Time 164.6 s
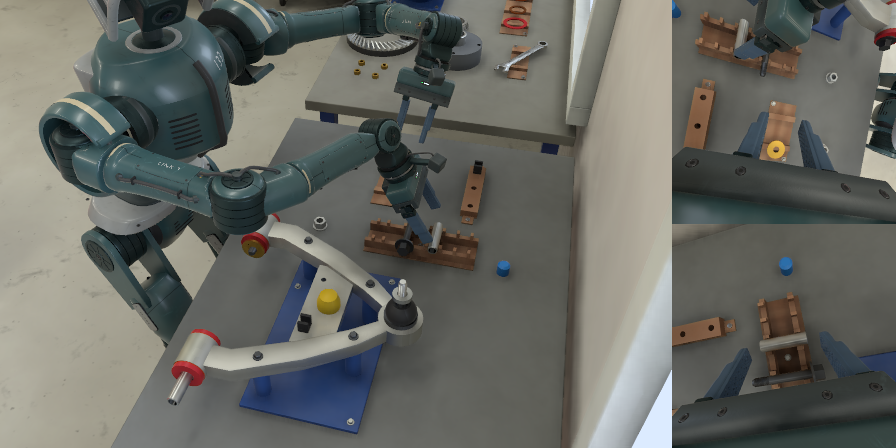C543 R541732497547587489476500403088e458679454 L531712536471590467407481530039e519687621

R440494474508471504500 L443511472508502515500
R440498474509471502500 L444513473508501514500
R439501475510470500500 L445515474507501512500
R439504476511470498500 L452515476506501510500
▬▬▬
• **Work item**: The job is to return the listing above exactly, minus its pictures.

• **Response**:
Time 164.6 s
C543 R541732497547587489476500403088e458679454 L531712536471590467407481530039e519687621

R440494474508471504500 L443511472508502515500
R440498474509471502500 L444513473508501514500
R439501475510470500500 L445515474507501512500
R439504476511470498500 L452515476506501510500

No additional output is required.